Automating Your SQL Server Best Practice Reports:The Checks

A DBA in charge of a whole lot of databases and servers has to check regularly that there are no likelihood of problems. The task is well suited for automation as workload increases. Laerte Junior introduces a PowerShell-based reporting framework that aims to simply provide a Word-based report with colour-coded alerts where there are problems or best practices aren't being followed.

DevOps, Continuous Delivery & Database Lifecycle Management
Automated Deployment

I love the human race, but I don’t believe that it is well-adapted to accurately performing routine tasks. It isn’t the best use of our time and we fail too often. We are best at the more creative and open-ended tasks, but we need time to do them, and the only way that we, in IT can do this is to automate as much of our routine tasks via scripting. For we Database Administrators, PowerShell is the key to a more satisfying work life.

In a series of two articles of which this is the first, I will show to you how I automated a review of SQL Server Best-practices for all my servers and databases, delivering the results in a Word document. This first article shows you how to export the data from SQL Server, and the second one will show you in detail how to automatically load the information into Microsoft Word. When we used to do a Best Practices review by hand, this kind process used to take four hours. Now we can do it in a few minutes. That ´s an awesome time-saving.

The Start Point

“The White Rabbit put on his spectacles. ‘Where shall I begin, please your Majesty?’ he asked.
‘Begin at the beginning,’ the King said gravely, ‘and go on till you come to the end: then stop.'”

– Lewis Carroll

Before we attempt to automate or script any process, we must be very clear about the process.

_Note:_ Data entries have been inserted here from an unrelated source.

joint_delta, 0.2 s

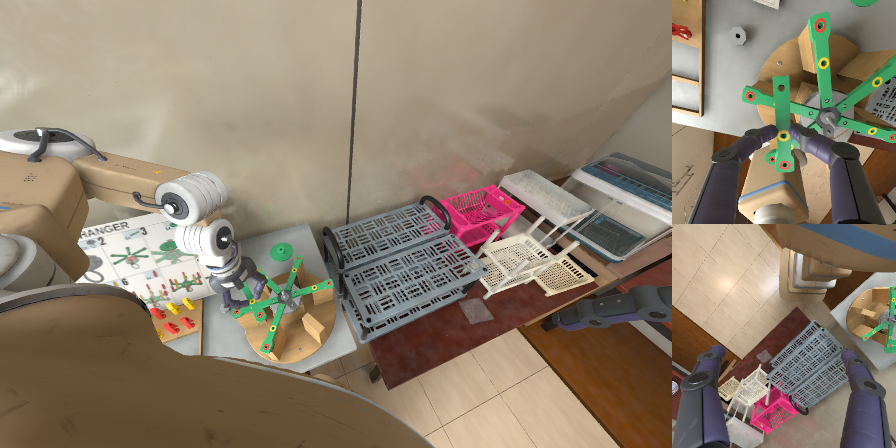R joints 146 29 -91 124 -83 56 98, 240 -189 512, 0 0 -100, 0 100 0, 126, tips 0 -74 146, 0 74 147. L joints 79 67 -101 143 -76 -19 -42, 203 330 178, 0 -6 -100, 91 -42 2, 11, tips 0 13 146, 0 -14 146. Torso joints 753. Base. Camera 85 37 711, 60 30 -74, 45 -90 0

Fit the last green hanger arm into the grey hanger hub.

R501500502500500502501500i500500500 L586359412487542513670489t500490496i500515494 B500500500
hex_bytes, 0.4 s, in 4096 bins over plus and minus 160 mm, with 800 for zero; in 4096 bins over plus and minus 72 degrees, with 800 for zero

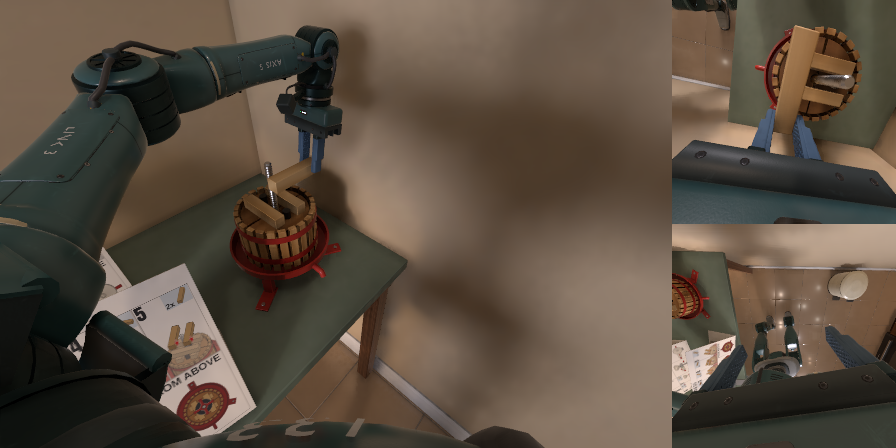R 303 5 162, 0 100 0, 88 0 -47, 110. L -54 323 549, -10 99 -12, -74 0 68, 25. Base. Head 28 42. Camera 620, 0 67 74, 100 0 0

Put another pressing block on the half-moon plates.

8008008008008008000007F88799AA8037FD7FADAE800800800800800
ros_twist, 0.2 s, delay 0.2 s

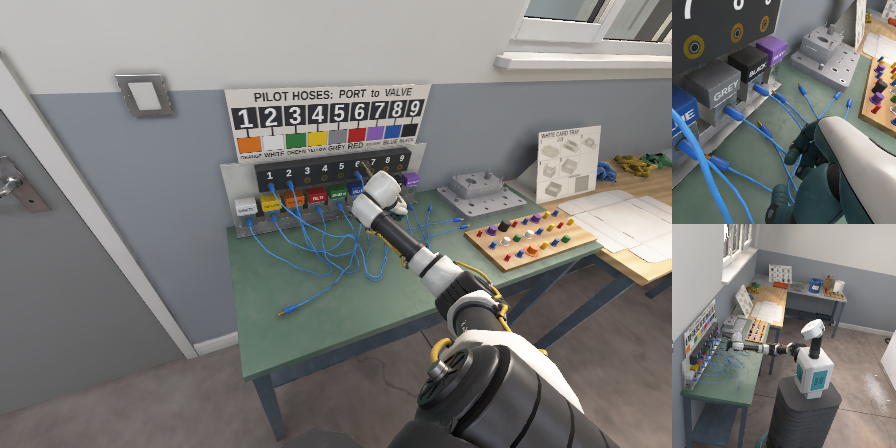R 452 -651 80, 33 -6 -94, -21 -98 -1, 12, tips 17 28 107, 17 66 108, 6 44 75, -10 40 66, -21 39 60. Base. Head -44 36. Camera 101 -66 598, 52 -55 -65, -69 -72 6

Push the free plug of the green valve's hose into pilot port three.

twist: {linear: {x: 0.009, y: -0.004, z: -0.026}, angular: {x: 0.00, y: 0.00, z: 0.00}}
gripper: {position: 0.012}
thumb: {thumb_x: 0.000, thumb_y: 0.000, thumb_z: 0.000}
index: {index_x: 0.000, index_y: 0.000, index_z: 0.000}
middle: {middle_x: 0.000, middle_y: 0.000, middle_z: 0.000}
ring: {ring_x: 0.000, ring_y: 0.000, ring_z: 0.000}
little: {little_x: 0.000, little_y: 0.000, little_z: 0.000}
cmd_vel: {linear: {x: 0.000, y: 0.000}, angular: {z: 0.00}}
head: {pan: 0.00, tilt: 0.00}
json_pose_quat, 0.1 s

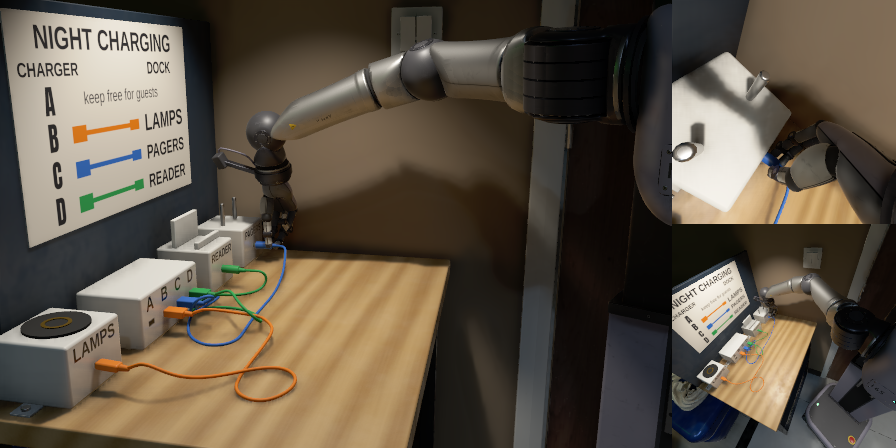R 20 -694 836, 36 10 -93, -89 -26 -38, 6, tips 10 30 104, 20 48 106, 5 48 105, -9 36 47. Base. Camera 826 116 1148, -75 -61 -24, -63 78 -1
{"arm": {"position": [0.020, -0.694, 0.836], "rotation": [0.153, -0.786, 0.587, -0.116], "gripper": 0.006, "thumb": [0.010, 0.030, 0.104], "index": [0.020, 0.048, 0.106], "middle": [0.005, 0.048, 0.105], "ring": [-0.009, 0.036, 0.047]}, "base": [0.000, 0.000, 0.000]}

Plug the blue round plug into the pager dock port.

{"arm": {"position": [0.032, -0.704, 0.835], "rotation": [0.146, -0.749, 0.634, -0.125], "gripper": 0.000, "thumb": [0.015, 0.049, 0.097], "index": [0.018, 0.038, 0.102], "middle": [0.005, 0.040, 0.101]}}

We must know what we want to achieve in detail. I know it is obvious, but I speak from sad experience in trying to help people who, it turns out, don’t clearly know what they want from the automated process.

Actually this article is really about showing you how to automate just about everything you want; not just a SQL Server Best practices review. However, it makes a good example script of fairly defensive scripting, so let’s take this first step by creating a list of the best practices and the thresholds or suggestions that might alert you to take a closer look.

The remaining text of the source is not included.